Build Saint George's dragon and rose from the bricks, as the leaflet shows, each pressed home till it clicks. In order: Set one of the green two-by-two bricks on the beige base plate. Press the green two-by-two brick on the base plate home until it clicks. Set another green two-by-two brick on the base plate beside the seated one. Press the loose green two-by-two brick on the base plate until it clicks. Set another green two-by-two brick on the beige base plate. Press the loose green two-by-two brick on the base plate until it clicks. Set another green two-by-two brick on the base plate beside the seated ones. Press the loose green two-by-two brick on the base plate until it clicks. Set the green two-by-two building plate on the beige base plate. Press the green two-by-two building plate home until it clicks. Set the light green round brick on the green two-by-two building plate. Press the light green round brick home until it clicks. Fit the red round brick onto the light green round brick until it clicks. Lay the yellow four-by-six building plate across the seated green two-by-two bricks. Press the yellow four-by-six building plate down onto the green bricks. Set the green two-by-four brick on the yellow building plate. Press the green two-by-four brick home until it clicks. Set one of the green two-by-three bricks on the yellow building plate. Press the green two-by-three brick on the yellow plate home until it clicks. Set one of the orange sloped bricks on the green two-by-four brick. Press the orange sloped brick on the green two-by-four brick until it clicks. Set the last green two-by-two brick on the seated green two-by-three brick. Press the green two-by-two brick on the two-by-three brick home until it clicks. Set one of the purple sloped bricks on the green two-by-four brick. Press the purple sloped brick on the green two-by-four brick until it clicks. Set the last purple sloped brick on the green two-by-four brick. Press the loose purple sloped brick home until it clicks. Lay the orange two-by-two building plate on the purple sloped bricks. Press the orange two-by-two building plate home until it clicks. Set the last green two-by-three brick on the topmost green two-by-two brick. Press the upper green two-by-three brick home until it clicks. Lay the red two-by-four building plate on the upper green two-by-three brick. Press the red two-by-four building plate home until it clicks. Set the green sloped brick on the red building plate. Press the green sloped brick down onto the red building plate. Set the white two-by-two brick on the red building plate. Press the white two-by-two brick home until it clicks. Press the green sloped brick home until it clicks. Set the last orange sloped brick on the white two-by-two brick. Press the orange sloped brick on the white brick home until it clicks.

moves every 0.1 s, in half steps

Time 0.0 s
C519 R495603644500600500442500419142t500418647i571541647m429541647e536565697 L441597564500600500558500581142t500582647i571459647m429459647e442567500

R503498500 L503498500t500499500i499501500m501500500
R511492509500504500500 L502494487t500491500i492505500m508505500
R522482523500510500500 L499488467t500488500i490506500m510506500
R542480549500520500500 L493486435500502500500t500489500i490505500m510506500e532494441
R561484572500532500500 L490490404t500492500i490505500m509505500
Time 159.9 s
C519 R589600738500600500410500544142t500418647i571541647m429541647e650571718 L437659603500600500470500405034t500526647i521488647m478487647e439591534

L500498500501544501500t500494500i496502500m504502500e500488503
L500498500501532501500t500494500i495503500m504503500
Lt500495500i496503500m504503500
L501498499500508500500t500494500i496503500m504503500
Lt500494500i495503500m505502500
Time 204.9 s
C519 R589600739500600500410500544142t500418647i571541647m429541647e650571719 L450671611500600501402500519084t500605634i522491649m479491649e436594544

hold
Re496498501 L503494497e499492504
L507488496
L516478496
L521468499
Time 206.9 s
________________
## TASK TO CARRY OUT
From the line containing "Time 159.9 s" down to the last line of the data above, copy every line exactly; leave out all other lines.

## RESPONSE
Time 159.9 s
C519 R589600738500600500410500544142t500418647i571541647m429541647e650571718 L437659603500600500470500405034t500526647i521488647m478487647e439591534

L500498500501544501500t500494500i496502500m504502500e500488503
L500498500501532501500t500494500i495503500m504503500
Lt500495500i496503500m504503500
L501498499500508500500t500494500i496503500m504503500
Lt500494500i495503500m505502500
Time 204.9 s
C519 R589600739500600500410500544142t500418647i571541647m429541647e650571719 L450671611500600501402500519084t500605634i522491649m479491649e436594544

hold
Re496498501 L503494497e499492504
L507488496
L516478496
L521468499
Time 206.9 s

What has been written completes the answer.